Ginger Dukes Beal wanted to understand why the killer did what he did. "She had no idea why the individuals had murdered her son, but she took a leap of faith and tried to find out as much as she could about the individuals," said Lomax.
In the end, Beal and one of her son’s killers met face to face. Slowly the two formed a relationship, a pathway to understanding. She told a prisoner advocacy group that her son’s killer "showed me so much compassion and remorse, I could do nothing but forgive him." She now speaks to lifers at the prison.
"It allowed her to begin to start healing," Lomax said. "She began to see lifers as human beings as opposed to monsters who’ve committed a hideous crime."
Lomax believes that, like that mother, victims' families can come to see the perpetrators as victims themselves. He describes them as victims of the environment they grew up in, environments which often promoted their violent behavior.
Many in Lomax’s family are still unable to forgive the killers of his brother and grandson. The wounds are too raw. Lomax said he holds no bitterness or anger because he had the ability to see the killers as human beings. He tries to pass that perspective on to the victims’ families.
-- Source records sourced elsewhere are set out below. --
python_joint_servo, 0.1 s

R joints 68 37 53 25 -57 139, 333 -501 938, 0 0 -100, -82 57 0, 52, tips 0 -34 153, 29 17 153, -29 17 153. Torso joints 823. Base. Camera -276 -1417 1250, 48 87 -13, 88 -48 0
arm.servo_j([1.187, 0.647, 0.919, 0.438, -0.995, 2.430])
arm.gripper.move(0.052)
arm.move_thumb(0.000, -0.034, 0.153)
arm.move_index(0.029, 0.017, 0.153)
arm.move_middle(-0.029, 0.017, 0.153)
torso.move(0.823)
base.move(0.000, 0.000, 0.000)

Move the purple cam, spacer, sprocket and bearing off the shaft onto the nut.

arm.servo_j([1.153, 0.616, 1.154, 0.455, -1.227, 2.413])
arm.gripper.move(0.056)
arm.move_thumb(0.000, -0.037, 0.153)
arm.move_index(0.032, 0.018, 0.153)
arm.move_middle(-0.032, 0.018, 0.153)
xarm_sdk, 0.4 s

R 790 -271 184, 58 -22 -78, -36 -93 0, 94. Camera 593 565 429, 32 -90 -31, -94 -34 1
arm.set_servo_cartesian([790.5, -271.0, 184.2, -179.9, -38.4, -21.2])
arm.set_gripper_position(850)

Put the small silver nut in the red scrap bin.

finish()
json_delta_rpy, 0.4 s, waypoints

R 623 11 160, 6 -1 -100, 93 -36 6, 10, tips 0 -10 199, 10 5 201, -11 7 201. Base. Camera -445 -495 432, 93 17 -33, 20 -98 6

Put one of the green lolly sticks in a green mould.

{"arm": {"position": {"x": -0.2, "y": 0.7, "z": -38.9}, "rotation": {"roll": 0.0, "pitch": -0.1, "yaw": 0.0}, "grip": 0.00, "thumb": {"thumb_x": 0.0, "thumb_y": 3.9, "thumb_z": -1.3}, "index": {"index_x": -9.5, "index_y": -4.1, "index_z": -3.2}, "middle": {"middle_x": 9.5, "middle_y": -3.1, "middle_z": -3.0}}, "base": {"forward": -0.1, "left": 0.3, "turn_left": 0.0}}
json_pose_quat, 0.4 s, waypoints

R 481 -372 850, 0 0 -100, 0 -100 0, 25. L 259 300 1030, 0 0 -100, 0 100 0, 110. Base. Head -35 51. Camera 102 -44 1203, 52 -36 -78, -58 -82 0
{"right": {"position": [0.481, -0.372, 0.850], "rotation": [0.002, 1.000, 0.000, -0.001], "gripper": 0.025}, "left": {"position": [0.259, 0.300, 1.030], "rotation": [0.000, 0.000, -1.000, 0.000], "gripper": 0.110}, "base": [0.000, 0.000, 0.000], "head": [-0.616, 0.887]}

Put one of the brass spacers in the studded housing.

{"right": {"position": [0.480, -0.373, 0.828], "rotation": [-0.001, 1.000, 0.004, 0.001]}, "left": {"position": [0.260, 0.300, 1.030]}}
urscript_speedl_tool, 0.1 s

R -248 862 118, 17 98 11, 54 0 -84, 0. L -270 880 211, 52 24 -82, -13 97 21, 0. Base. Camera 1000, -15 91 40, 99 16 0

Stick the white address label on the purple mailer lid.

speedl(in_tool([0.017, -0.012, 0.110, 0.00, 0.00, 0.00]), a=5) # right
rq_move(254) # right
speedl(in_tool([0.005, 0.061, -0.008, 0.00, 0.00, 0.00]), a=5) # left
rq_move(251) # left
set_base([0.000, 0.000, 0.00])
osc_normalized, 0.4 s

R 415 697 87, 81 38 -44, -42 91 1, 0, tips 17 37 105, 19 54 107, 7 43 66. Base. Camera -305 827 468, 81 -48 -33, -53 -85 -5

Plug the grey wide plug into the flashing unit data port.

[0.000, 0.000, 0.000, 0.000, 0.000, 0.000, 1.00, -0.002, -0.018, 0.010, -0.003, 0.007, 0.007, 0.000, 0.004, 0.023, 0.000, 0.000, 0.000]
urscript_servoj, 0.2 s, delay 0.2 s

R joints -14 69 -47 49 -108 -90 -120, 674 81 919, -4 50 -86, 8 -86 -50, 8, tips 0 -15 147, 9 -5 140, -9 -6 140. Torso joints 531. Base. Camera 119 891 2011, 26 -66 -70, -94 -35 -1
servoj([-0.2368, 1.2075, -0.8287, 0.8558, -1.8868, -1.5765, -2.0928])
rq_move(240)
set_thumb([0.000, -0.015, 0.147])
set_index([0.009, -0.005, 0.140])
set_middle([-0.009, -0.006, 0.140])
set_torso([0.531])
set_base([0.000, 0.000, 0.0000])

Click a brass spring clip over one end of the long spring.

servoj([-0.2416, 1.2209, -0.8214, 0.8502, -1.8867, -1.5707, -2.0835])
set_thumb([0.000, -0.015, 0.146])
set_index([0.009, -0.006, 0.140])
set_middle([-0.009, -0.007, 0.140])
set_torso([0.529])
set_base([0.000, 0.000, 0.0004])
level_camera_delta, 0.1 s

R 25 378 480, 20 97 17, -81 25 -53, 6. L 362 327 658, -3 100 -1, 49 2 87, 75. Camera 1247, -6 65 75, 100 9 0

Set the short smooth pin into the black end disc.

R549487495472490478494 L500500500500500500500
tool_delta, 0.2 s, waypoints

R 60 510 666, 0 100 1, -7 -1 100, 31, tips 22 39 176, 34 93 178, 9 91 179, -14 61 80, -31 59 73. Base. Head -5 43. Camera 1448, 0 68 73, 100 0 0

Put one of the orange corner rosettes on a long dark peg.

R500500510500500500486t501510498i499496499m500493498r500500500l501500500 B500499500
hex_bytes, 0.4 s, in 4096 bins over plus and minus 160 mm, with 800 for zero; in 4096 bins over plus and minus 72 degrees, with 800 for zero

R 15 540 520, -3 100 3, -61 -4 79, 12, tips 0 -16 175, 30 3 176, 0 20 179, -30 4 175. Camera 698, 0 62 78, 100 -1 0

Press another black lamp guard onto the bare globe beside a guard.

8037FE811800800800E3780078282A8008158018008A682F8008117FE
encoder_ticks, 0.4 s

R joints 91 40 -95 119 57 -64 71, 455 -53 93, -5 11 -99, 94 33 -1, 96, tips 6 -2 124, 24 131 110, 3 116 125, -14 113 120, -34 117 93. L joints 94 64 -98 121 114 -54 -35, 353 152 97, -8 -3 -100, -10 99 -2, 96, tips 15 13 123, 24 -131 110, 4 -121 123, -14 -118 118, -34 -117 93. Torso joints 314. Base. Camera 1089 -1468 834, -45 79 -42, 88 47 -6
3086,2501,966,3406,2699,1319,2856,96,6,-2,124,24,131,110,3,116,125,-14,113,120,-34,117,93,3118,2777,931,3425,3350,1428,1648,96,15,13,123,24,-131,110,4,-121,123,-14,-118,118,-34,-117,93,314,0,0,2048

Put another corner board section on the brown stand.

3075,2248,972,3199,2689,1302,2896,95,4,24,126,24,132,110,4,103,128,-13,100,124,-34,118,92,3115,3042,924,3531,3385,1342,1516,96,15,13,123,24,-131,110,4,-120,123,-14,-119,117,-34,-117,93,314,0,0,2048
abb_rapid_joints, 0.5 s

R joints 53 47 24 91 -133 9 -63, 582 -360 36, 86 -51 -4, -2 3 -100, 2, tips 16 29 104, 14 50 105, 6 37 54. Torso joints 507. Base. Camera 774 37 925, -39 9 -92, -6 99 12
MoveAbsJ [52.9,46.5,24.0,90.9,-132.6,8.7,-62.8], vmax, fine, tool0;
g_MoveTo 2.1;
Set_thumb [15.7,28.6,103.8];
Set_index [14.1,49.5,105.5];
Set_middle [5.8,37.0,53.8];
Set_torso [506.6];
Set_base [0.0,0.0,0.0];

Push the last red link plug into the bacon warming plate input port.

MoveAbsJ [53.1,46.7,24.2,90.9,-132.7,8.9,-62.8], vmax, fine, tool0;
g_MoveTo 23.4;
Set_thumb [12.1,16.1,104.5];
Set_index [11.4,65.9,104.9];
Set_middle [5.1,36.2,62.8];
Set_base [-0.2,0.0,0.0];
Lomax is the founder and executive director of the Maryland Restorative Justice Initiative, a criminal justice advocacy organization. His organization is trying to change the way minors who commit serious crimes in Maryland are treated. It’s a plaintiff in the ACLU suit challenging the state’s failure to offer parole to juvenile lifers.
READ MORE: The Glendening Effect
READ MORE: Meet The Juvenile Lifers
About This Project
This work is a collaboration among the University of Maryland's Howard Center for Investigative Journalism and Capital News Service and the PBS NewsHour.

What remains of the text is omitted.